From this dynamical matrix, we see that for ATPs formed by acoustic phonons in a crystal with time-reversal symmetry, the topological charge $q$ can be defined for both centrosymmetric and non-centrosymmetric elastic crystals as long as the elastic continuum limit is considered. Recall that a necessary condition to define $q$ is that the Hamiltonian must be a real-symmetric 3 × 3 matrix, where the reality condition can be satisfied if there is $PT$ symmetry. Since we are assuming that $T$ is a symmetry of the crystal, the above statement holds if $P$ is a symmetry of the elastic continuum Hamiltonian, and this is precisely the case even for non-centrosymmetric crystals.

Now, let us explain why this statement is true, since it is essential for characterizing the acoustic phonons with $q$ . First, notice that under $P$ , we have u(k) → −u(−k). Then, the constraint on the D(k) from $P$ is D(k) = D(−k), which is obviously true because D(k) is quadratic in k, even in non-centrosymmetric crystals. Consequently, $PT$ is a symmetry of the elastic continuum theory, and this allows us to define $q$ . Notice that this argument is true whether or not the crystal is centrosymmetric or non-centrosymmetric. On the other hand, $P$ -breaking terms are allowed when we consider terms that are higher-order in k. Nevertheless, such higher-order terms are negligible for the description of acoustic phonons with long wavelengths. To conclude, the topological charge $q$ can be defined as local property of acoustic phonons in time-reversal symmetric crystals.

Next, let us comment if $T$ is broken in the phonon Hamiltonian, it may not be restored in the elastic continuum limit, which is in contrast to the behavior of $P$ . Typically, the time-reversal breaking terms in the phonon Hamiltonian is modeled by terms such as the Raman spin-phonon coupling^⁶⁴, whose leading contribution is constant in k, and the Mead–Truhlar term in the Born–Oppenheimer approximation^{⁶⁵,⁶⁶}, whose leading contribution is quadratic in k.

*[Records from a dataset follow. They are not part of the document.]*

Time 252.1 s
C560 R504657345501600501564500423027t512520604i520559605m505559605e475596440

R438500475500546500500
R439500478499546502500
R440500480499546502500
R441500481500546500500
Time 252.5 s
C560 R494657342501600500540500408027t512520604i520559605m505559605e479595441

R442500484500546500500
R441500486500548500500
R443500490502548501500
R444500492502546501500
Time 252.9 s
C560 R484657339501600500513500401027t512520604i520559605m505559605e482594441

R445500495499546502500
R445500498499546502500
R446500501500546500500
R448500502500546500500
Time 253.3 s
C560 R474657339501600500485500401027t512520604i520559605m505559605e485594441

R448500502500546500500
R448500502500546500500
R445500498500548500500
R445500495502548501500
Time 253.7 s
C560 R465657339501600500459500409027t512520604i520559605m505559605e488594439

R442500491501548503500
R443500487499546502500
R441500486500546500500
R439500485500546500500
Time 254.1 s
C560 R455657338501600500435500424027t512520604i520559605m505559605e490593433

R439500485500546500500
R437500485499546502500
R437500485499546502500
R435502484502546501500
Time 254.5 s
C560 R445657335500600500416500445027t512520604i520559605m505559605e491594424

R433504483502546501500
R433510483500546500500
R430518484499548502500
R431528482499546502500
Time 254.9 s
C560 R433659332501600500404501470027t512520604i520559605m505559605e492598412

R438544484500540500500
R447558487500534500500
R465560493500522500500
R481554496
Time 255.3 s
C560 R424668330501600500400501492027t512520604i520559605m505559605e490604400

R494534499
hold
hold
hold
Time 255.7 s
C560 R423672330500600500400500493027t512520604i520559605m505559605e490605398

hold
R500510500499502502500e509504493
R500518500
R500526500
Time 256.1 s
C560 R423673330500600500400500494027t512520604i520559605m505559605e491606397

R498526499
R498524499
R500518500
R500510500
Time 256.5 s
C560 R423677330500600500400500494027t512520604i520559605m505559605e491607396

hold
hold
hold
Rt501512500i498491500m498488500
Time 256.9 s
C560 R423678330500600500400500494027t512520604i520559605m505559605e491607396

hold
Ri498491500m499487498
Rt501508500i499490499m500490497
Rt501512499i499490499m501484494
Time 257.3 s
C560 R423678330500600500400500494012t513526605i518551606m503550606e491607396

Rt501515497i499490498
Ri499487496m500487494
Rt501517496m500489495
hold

Because these terms do not vanish in the elastic continuum limit, $T$ is not restored in the elastic continuum limit.

To summarize, $P$ (and therefore $PT$ ) is a symmetry of the elastic continuum Hamiltonian in $T$ -symmetric crystals, but $T$ symmetry is generally not restored as a symmetry in the elastic continuum Hamiltonian in $T$ -broken crystals.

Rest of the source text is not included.